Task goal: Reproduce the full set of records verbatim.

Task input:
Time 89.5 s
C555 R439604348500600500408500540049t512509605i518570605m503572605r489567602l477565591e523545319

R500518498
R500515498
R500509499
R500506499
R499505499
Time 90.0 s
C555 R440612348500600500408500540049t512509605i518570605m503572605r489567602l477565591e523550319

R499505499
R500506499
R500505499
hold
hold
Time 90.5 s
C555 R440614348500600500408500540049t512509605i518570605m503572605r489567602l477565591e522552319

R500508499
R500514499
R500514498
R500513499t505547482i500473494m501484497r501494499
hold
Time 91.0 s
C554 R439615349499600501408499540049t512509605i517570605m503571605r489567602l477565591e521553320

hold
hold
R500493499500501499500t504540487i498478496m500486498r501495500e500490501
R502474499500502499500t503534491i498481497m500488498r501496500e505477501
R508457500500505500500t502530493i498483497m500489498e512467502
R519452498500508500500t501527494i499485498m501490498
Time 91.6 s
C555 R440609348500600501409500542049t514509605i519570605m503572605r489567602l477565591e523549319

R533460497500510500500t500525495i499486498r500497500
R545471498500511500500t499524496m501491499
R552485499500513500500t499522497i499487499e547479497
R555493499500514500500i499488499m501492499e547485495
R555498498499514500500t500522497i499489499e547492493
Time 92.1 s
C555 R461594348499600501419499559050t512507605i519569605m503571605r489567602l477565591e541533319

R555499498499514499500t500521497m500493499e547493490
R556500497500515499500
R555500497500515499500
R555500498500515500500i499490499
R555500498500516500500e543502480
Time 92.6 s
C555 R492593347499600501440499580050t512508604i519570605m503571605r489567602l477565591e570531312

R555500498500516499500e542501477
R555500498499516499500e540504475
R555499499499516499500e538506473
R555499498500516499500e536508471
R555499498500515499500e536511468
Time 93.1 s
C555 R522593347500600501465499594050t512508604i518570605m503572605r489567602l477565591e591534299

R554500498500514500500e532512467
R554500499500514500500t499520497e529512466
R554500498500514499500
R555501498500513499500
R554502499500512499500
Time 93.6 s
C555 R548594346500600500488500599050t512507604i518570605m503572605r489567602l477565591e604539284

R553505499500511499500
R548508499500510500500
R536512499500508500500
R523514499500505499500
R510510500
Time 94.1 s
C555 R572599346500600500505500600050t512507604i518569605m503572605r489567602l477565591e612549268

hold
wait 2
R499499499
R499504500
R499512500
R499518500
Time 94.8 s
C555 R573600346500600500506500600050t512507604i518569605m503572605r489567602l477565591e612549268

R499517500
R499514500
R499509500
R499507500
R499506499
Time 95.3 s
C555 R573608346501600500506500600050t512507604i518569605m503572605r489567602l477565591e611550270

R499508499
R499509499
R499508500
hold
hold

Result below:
Time 89.5 s
C555 R439604348500600500408500540049t512509605i518570605m503572605r489567602l477565591e523545319

R500518498
R500515498
R500509499
R500506499
R499505499
Time 90.0 s
C555 R440612348500600500408500540049t512509605i518570605m503572605r489567602l477565591e523550319

R499505499
R500506499
R500505499
hold
hold
Time 90.5 s
C555 R440614348500600500408500540049t512509605i518570605m503572605r489567602l477565591e522552319

R500508499
R500514499
R500514498
R500513499t505547482i500473494m501484497r501494499
hold
Time 91.0 s
C554 R439615349499600501408499540049t512509605i517570605m503571605r489567602l477565591e521553320

hold
hold
R500493499500501499500t504540487i498478496m500486498r501495500e500490501
R502474499500502499500t503534491i498481497m500488498r501496500e505477501
R508457500500505500500t502530493i498483497m500489498e512467502
R519452498500508500500t501527494i499485498m501490498
Time 91.6 s
C555 R440609348500600501409500542049t514509605i519570605m503572605r489567602l477565591e523549319

R533460497500510500500t500525495i499486498r500497500
R545471498500511500500t499524496m501491499
R552485499500513500500t499522497i499487499e547479497
R555493499500514500500i499488499m501492499e547485495
R555498498499514500500t500522497i499489499e547492493
Time 92.1 s
C555 R461594348499600501419499559050t512507605i519569605m503571605r489567602l477565591e541533319

R555499498499514499500t500521497m500493499e547493490
R556500497500515499500
R555500497500515499500
R555500498500515500500i499490499
R555500498500516500500e543502480
Time 92.6 s
C555 R492593347499600501440499580050t512508604i519570605m503571605r489567602l477565591e570531312

R555500498500516499500e542501477
R555500498499516499500e540504475
R555499499499516499500e538506473
R555499498500516499500e536508471
R555499498500515499500e536511468
Time 93.1 s
C555 R522593347500600501465499594050t512508604i518570605m503572605r489567602l477565591e591534299

R554500498500514500500e532512467
R554500499500514500500t499520497e529512466
R554500498500514499500
R555501498500513499500
R554502499500512499500
Time 93.6 s
C555 R548594346500600500488500599050t512507604i518570605m503572605r489567602l477565591e604539284

R553505499500511499500
R548508499500510500500
R536512499500508500500
R523514499500505499500
R510510500
Time 94.1 s
C555 R572599346500600500505500600050t512507604i518569605m503572605r489567602l477565591e612549268

hold
wait 2
R499499499
R499504500
R499512500
R499518500
Time 94.8 s
C555 R573600346500600500506500600050t512507604i518569605m503572605r489567602l477565591e612549268

R499517500
R499514500
R499509500
R499507500
R499506499
Time 95.3 s
C555 R573608346501600500506500600050t512507604i518569605m503572605r489567602l477565591e611550270

R499508499
R499509499
R499508500
hold
hold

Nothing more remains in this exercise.